Bu sergiyi halk eğitiminde ve ipek böcekçiliği konusundaki tanıtım çalışmalarında kullanılmak amacıyla Büyükşehir Belediyesi Kültür ve Turizm Müdürlüğü’ne armağan ettim. Bursa’da ilk kez düzenlenen uluslararası “İpekyolu” ve “Tarihi-Termal Kentler” etkinliklerinde yeniden açılan sergi yabancı konuklar tarafından çok ilgi gördü.
Bu süreçte farklı mekanlarda ipek böceği konulu sergiler açmayı sürdürdüm. Dergilere yazılar yazdım. Televizyon ve salon söyleşileri yaptım. Bir çeşit ‘’ipek böceği misyoneri’’ gibi çalıştım. Bu konuda bilgi ve deneyim olarak olgunlaşmak beni kalıcı bir iz bırakmaya yönlendirdi. Bu olgu kitabın doğuşunu gündeme getirdi. Sıra bu öykünün kitaplaşmasına geldiğinde Büyükşehir Belediyesi’nin ilgili bölümleri ile birlikte çalışarak kitap basım aşamasına getirildi. İpek böceğinin uluslararası özelliği nedeniyle aynı kitap içerisindeki metinler Türkçe ve İngilizce olarak düzenlendi.

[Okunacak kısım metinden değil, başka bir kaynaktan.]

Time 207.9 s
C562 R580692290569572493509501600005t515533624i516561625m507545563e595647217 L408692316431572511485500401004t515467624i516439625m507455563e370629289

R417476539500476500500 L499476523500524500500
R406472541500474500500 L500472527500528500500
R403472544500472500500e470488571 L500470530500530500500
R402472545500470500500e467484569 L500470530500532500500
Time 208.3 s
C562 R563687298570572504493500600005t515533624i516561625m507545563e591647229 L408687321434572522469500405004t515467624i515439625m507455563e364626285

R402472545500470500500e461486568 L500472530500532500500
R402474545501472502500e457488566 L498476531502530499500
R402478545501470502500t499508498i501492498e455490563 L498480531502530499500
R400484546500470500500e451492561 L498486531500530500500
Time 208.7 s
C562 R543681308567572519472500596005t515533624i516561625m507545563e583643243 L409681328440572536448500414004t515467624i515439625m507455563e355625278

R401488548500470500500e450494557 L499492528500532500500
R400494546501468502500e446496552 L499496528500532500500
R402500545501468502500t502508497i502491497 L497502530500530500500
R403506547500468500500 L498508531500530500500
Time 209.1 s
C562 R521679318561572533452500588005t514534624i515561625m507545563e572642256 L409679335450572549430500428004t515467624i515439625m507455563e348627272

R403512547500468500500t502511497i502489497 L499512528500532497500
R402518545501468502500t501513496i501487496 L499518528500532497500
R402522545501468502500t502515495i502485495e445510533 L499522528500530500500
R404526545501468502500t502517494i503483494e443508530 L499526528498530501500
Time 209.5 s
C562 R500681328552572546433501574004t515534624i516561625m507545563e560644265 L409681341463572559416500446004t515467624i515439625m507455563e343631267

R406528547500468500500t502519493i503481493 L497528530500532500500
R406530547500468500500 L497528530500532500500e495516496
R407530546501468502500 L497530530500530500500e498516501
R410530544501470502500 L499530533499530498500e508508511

Tüm bu çabaların sonunda kitap basılarak okuyucusu ile buluştu.
“İpek Böceğinin Yaşam Öyküsü” kitabı tarihçe, biyolojik yaşam döngüsü, ipeğin endüstriyel süreci ve dut yaprağından ipeğe giden yolun öyküsü olarak dört bölümden oluşmaktadır. Tüm bu öykü ipekböceği, dut yaprağı ve yazarın kendi dilinden dönüşümlü olarak anlatılmaktadır. Kitabın oluşmasındaki sürecin her aşamasında katkıda bulunan, yardımcı olan ve Bursa kent kültüründe ipek böceğinin yeniden anımsanmasına güç veren herkese sonsuz derecede teşekkürlerimi sunuyorum. Ellerine, gözlerine ve yüreklerine sağlık diliyorum. Yaşamları, ipekböceği kadar üretken ve ipek kadar değerli olsun!